This is a portrait of the one God favors, the person who is blessed by God. The Beatitudes build off each other. It begins with coming poor in spirit. The poor in spirit know they are spiritually bankrupt and are dependent upon God for everything. They come with no spiritual resume in hand, not thinking that they are accepted by God because they attend church or give to the poor or try to be good people. They know that they are completely dependent upon God for every single breath that they breathe. Any holiness, any desire for goodness, and love displayed towards others, originated with God and is an undeserved gift from Him. It’s best exemplified by the parable Jesus told in Luke 18:10-14 -

 

Luke 18:10-14 - Two men went up to the temple to pray, one a Pharisee and the other a tax collector. The Pharisee stood up and prayed about himself: 'God, I thank you that I am not like other men-- robbers, evildoers, adulterers-- or even like this tax collector. I fast twice a week and give a tenth of all I get.' But the tax collector stood at a distance. He would not even look up to heaven, but beat his breast and said, 'God, have mercy on me, a sinner.' I tell you that this man, rather than the other, went home justified before God.
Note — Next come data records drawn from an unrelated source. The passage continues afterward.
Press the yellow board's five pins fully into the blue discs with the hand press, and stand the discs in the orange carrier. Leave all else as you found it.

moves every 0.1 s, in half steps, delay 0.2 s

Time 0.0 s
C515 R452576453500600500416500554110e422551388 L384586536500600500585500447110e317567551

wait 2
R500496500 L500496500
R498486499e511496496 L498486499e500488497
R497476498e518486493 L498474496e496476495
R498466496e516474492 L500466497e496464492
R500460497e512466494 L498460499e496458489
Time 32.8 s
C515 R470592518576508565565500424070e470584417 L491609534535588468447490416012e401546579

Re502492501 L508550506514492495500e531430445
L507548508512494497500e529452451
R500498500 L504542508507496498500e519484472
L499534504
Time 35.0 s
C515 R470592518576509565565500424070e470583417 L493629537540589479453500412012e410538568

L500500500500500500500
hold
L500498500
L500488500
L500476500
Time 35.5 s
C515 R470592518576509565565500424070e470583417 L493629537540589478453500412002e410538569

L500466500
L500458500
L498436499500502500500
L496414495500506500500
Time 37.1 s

For everyone who exalts himself will be humbled, and he who humbles himself will be exalted.”

 

Or as Paul put it in Galatians 6:3, “If anyone thinks he is something when he is nothing, he deceives himself.”

 

“There is the mountain that you have to scale, the heights you have to climb; and the first thing you must realize, as you look at that mountain which you are told you must ascend, is that you cannot do it, that you are utterly incapable in and of yourself, and that any attempt to do it in your own strength is proof positive that you have not understood it.”

Martin Lloyd-Jones, The Sermon on the Mount

 

“Just as water ever seeks and fills the lowest place, so the moment God finds you abased and empty, His glory and power flow in.”